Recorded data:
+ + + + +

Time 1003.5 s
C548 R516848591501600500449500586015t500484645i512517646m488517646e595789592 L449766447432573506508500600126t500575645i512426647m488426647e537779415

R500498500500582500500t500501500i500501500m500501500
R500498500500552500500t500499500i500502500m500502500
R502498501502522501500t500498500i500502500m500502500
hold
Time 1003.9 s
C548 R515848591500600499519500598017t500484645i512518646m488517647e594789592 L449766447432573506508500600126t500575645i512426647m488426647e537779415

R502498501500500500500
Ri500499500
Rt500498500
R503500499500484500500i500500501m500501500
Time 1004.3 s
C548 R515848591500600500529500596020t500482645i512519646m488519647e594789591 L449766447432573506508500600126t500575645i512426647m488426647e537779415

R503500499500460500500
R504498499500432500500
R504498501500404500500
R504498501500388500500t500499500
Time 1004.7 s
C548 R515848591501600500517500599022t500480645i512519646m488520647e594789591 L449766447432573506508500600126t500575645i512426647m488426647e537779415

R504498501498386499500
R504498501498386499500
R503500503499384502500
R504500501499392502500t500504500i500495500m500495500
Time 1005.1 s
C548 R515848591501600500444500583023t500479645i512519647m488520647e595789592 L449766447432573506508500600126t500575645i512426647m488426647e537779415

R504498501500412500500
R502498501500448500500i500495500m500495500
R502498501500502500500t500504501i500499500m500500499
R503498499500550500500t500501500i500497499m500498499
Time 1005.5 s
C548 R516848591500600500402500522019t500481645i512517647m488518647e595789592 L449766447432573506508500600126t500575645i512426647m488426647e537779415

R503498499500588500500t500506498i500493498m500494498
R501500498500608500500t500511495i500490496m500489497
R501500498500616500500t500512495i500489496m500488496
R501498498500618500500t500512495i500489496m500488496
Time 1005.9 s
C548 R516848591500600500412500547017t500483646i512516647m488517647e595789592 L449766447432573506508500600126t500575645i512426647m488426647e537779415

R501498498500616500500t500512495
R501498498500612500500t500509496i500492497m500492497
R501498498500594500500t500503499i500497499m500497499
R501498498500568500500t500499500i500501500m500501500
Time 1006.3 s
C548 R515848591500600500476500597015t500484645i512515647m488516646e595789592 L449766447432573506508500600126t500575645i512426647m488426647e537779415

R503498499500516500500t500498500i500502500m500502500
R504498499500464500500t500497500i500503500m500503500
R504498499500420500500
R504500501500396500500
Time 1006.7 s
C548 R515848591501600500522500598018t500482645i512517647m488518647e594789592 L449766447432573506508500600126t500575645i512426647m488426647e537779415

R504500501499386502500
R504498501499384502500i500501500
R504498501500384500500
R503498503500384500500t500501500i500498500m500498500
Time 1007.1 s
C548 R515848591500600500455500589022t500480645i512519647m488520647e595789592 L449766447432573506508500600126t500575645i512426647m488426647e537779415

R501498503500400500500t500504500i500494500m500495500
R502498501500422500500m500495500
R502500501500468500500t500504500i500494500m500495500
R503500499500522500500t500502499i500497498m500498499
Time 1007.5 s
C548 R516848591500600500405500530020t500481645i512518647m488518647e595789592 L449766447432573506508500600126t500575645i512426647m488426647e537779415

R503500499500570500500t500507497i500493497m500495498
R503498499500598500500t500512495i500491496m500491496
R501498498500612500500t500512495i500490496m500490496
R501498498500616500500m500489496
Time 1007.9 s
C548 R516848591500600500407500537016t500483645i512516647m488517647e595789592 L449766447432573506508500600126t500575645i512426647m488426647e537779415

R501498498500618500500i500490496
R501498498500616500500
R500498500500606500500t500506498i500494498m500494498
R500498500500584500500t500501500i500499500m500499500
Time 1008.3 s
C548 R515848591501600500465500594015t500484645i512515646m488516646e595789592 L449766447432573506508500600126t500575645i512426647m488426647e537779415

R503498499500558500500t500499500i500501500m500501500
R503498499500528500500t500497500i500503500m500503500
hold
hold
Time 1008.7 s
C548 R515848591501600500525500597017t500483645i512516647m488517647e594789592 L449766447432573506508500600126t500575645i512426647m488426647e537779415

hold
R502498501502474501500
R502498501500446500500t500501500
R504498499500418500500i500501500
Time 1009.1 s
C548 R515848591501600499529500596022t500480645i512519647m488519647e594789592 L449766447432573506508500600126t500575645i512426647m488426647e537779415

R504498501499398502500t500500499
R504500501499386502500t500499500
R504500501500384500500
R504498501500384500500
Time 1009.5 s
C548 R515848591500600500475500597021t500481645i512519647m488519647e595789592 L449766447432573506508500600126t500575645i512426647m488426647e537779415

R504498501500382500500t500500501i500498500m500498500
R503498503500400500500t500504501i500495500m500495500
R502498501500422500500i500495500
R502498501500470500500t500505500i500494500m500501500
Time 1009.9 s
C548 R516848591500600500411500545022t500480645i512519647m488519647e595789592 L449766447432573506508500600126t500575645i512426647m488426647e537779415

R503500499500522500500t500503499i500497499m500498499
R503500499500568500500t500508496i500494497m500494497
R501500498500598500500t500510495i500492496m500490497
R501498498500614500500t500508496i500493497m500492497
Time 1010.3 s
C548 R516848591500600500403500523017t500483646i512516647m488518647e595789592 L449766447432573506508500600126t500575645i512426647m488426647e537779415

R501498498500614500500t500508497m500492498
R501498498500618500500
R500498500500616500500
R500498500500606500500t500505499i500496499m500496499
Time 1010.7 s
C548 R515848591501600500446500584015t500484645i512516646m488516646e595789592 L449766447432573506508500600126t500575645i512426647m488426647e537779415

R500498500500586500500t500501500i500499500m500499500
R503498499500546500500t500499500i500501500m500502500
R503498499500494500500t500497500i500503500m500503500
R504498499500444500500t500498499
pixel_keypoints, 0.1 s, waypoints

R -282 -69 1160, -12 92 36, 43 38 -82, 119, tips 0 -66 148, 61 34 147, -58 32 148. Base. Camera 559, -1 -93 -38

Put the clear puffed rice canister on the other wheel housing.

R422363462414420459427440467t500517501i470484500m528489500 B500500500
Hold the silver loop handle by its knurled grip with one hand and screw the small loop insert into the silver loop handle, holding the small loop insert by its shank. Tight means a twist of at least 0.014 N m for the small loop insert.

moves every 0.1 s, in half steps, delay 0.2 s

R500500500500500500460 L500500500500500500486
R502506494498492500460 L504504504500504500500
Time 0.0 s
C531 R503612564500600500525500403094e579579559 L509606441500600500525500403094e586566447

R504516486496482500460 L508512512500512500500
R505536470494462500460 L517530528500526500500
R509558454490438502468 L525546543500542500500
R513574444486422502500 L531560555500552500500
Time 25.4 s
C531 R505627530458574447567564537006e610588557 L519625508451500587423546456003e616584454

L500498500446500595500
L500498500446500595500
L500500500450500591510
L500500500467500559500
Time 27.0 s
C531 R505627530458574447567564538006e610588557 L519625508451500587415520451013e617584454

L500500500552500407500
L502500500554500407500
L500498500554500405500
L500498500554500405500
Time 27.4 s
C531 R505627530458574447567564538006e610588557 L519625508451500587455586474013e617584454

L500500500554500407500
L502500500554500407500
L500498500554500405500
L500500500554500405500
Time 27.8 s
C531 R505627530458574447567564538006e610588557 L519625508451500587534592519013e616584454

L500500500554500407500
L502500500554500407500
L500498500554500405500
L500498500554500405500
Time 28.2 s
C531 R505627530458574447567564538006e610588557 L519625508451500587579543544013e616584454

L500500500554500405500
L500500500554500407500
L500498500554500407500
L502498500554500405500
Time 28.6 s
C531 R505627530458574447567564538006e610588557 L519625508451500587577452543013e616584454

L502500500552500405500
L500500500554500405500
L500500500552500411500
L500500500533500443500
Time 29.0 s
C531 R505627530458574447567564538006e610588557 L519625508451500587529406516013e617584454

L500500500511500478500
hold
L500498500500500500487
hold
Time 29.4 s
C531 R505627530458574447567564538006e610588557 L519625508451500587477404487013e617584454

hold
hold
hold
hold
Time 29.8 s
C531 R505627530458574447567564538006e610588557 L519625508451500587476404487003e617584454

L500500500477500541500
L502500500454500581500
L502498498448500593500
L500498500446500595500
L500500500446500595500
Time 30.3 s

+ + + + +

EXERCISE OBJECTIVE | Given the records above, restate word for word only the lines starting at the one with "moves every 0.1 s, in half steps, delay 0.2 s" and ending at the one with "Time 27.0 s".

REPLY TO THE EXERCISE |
moves every 0.1 s, in half steps, delay 0.2 s

R500500500500500500460 L500500500500500500486
R502506494498492500460 L504504504500504500500
Time 0.0 s
C531 R503612564500600500525500403094e579579559 L509606441500600500525500403094e586566447

R504516486496482500460 L508512512500512500500
R505536470494462500460 L517530528500526500500
R509558454490438502468 L525546543500542500500
R513574444486422502500 L531560555500552500500
Time 25.4 s
C531 R505627530458574447567564537006e610588557 L519625508451500587423546456003e616584454

L500498500446500595500
L500498500446500595500
L500500500450500591510
L500500500467500559500
Time 27.0 s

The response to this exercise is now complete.